More specifically, they provide an empirical assessment of the benefits of liquidity regulation and a quantification -- based on macro-financial models and euro area data -- of its long-run macroeconomic costs. They also aim to shed light on the interactions with capital regulation and LOLR, and take these interactions into account in their evaluation of benefits and costs.
First, with the help of a simple conceptual framework and drawing on the academic literature, they explain how, in principle, liquidity requirements can make individual banks and the financial system as a whole safer. They argue that capital is best in dealing with solvency risk while, under idealized conditions, the LOLR is best in dealing with liquidity risk. When capital requirements can make banks perfectly safe or the LOLR can perfectly distinguish between insolvent and illiquid banks, liquidity regulation is redundant.
The second part of the paper provides an empirical assessment of the benefits of liquidity regulation. It investigates the extent to which the two main liquidity ratios (the Liquidity Coverage Ratio, (LCR) and the Net Stable Funding Ratio, (NSFR)) might have been effective in reducing liquidity take-up by European banks during the post-Lehman crisis as well as the European Sovereign Debt crisis.

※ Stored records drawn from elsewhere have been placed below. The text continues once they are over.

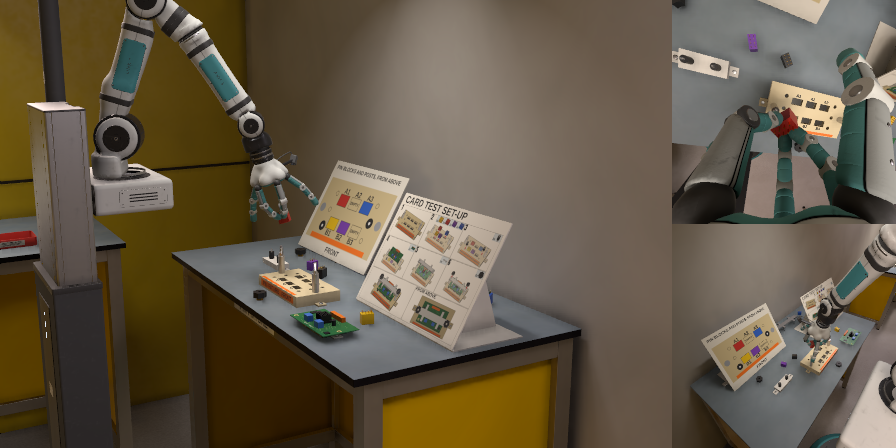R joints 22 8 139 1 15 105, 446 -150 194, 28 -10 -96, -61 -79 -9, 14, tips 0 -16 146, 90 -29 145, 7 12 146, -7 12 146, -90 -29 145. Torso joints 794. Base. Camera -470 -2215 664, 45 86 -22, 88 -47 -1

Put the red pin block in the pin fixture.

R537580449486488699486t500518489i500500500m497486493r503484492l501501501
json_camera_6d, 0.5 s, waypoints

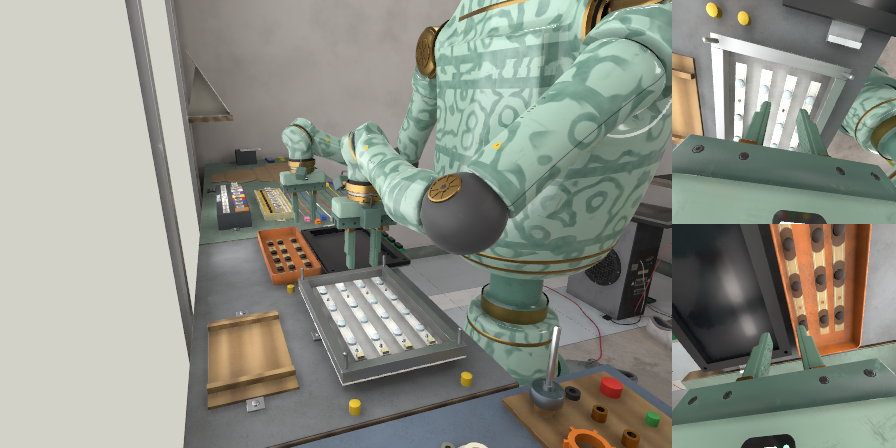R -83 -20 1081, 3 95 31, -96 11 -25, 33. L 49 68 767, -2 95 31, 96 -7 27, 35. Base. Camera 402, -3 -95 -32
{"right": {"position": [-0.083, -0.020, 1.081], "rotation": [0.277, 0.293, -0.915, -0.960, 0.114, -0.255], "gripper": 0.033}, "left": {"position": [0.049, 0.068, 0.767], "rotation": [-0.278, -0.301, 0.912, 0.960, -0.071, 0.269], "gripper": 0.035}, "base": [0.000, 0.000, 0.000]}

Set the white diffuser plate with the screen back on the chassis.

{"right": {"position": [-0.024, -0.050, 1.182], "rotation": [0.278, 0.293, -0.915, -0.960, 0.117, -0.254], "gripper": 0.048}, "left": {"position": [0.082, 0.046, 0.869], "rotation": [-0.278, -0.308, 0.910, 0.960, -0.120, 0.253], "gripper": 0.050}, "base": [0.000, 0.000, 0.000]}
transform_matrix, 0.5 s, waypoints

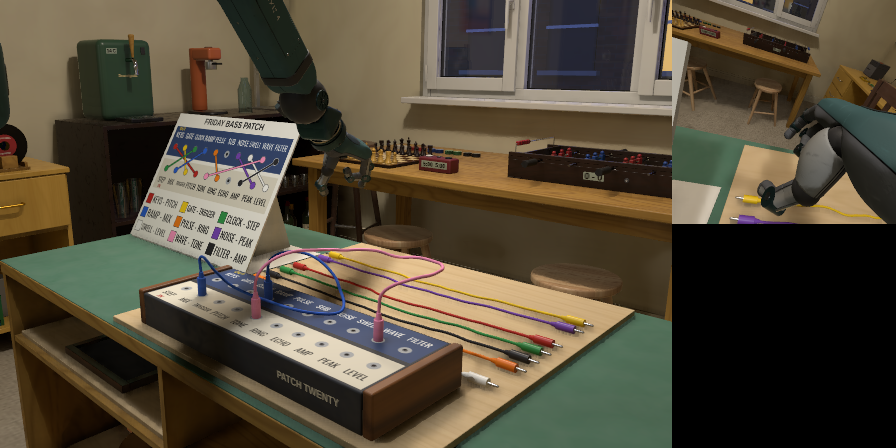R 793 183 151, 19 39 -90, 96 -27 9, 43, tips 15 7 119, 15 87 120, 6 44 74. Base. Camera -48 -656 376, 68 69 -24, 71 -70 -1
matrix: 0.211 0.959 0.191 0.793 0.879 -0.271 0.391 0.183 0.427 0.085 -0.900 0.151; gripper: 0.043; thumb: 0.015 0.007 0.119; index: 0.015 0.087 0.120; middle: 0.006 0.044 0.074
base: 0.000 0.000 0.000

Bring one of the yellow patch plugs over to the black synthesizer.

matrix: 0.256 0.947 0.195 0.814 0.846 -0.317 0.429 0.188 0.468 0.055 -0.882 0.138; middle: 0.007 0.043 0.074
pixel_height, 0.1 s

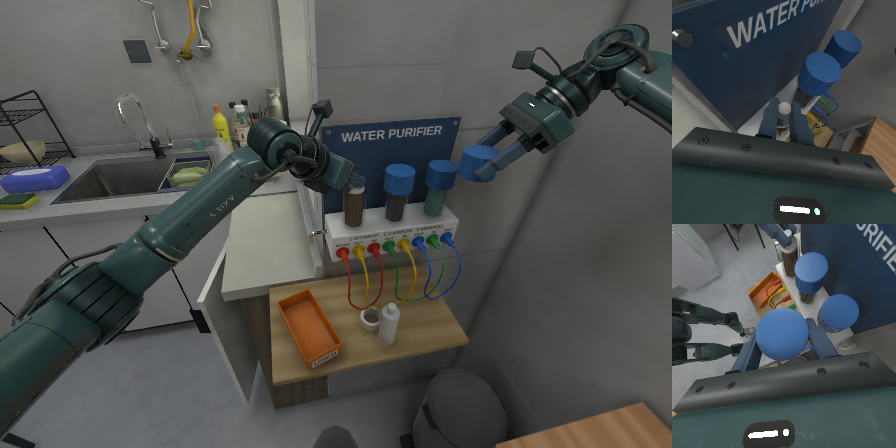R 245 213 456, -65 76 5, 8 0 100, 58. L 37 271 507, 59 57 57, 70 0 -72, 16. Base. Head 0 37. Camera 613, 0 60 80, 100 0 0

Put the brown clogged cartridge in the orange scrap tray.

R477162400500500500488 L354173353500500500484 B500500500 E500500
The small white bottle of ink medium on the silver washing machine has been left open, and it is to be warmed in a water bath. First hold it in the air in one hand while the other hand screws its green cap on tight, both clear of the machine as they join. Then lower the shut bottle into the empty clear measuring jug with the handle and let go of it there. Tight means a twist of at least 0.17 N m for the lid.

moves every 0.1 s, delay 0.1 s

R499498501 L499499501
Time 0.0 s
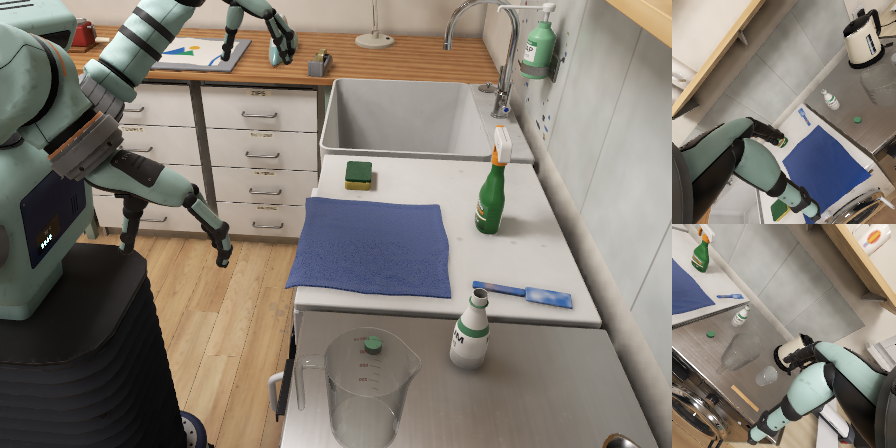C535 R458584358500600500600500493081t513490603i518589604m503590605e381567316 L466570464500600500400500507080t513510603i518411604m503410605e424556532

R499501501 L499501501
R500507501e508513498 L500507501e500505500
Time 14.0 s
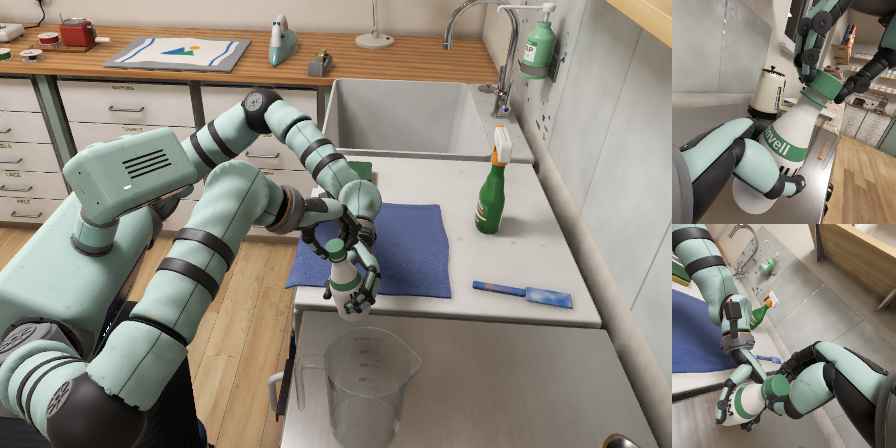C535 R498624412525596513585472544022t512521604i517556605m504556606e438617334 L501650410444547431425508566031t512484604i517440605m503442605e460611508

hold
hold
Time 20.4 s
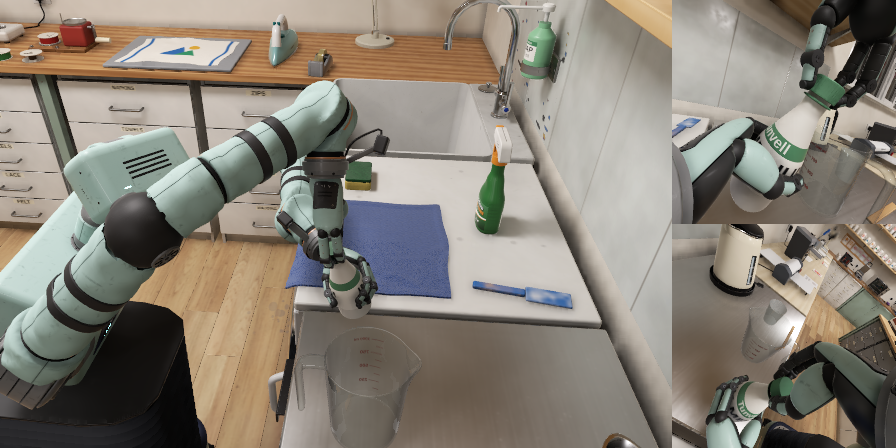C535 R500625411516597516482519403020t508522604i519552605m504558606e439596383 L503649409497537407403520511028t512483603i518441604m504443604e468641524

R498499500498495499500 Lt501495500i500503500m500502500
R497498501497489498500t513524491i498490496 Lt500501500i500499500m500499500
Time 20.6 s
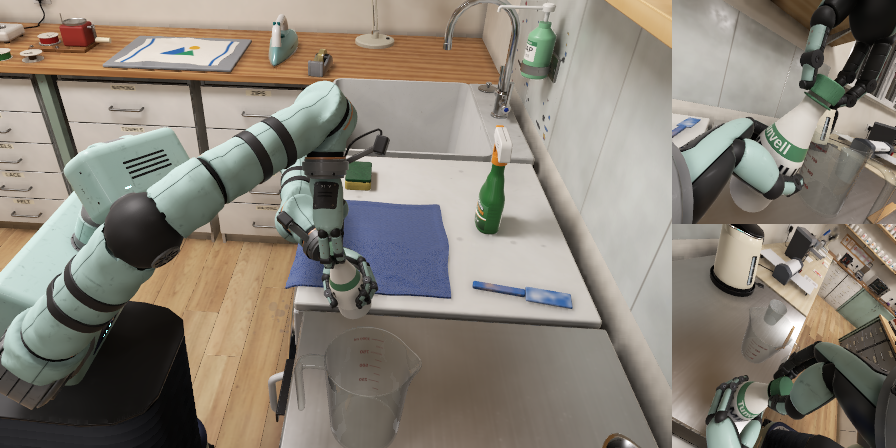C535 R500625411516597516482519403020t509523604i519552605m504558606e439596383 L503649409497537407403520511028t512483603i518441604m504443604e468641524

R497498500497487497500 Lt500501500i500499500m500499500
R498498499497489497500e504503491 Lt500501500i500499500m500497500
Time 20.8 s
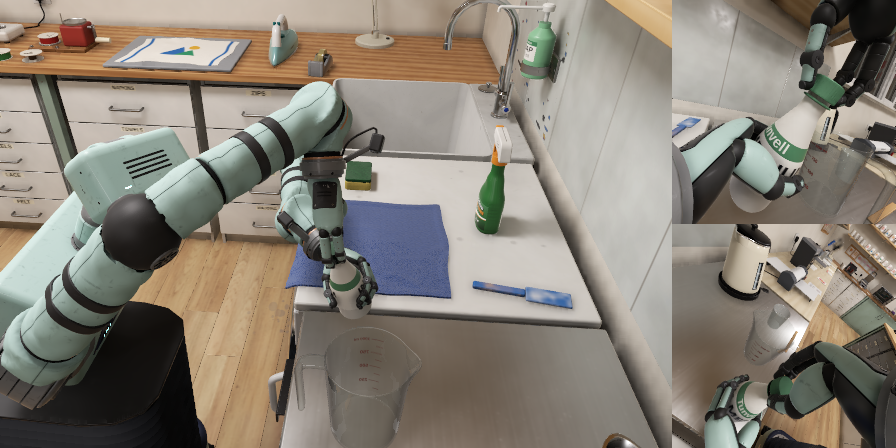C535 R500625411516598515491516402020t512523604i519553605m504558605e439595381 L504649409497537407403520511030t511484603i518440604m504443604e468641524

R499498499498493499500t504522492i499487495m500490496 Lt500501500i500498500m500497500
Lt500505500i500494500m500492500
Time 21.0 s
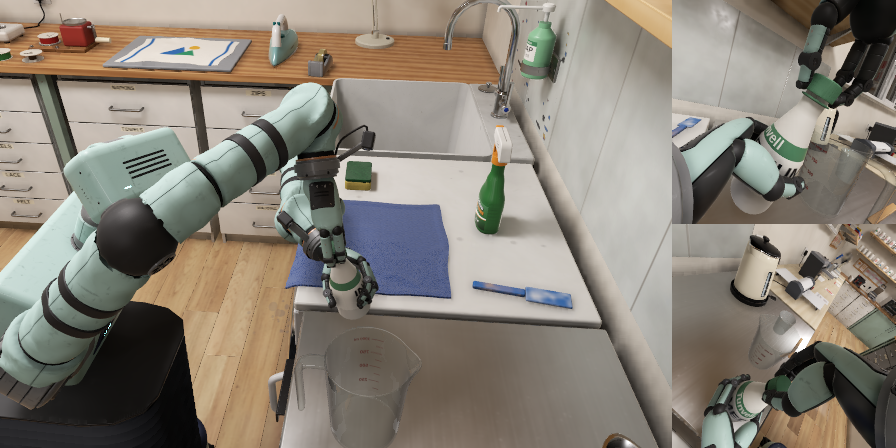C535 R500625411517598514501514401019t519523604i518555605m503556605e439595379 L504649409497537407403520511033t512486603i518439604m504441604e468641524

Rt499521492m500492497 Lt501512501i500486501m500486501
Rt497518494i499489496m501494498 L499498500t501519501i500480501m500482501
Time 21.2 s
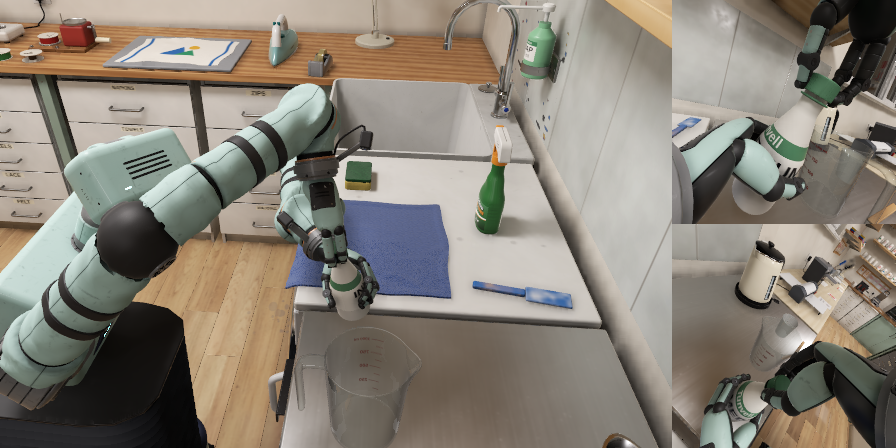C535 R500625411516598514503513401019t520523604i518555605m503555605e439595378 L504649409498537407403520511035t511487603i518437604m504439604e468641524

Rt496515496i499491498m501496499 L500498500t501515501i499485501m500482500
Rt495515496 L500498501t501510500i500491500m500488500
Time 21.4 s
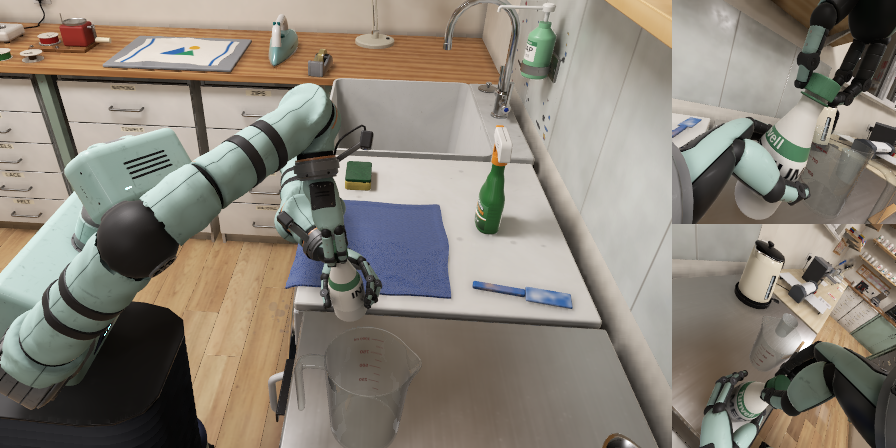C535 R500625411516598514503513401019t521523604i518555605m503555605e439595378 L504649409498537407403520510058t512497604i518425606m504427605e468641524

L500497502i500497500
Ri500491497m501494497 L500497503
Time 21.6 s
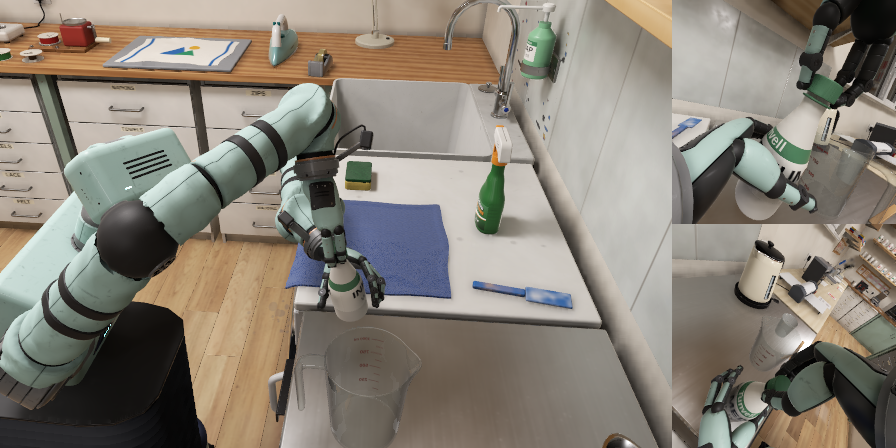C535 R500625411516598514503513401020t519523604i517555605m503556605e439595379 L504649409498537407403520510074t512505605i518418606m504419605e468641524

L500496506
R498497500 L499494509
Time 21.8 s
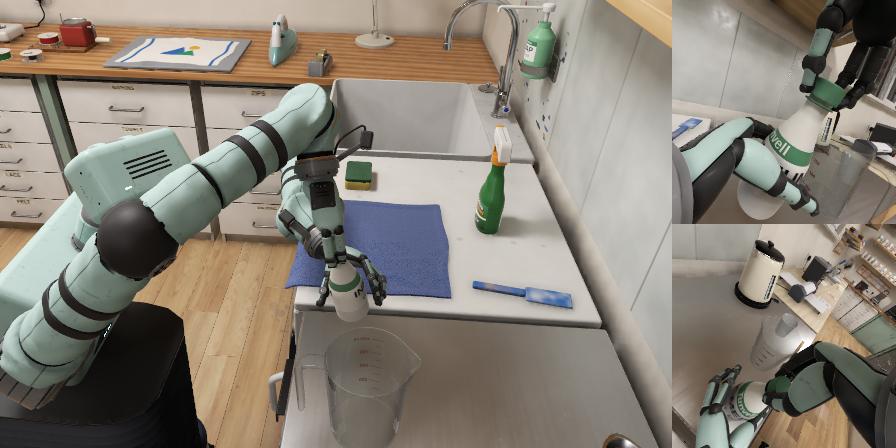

In the third part of the paper, they estimate the cost for banks of complying with the LCR and NSFR. These costs turn out to be non-trivial but small, especially when compared with the costs of capital requirements. When they simulate the introduction of the LCR and NSFR in two structural macro-financial models (Van den Heuvel (2016) and 3D model as in Mendicino et al. (2016)), they find that the regulations would lead to relatively modest declines in lending and real activity. Their analysis therefore suggests that while the LCR and NSFR do not have financial stability benefits on a par with bank capital requirements, they are still useful due to their relatively low cost.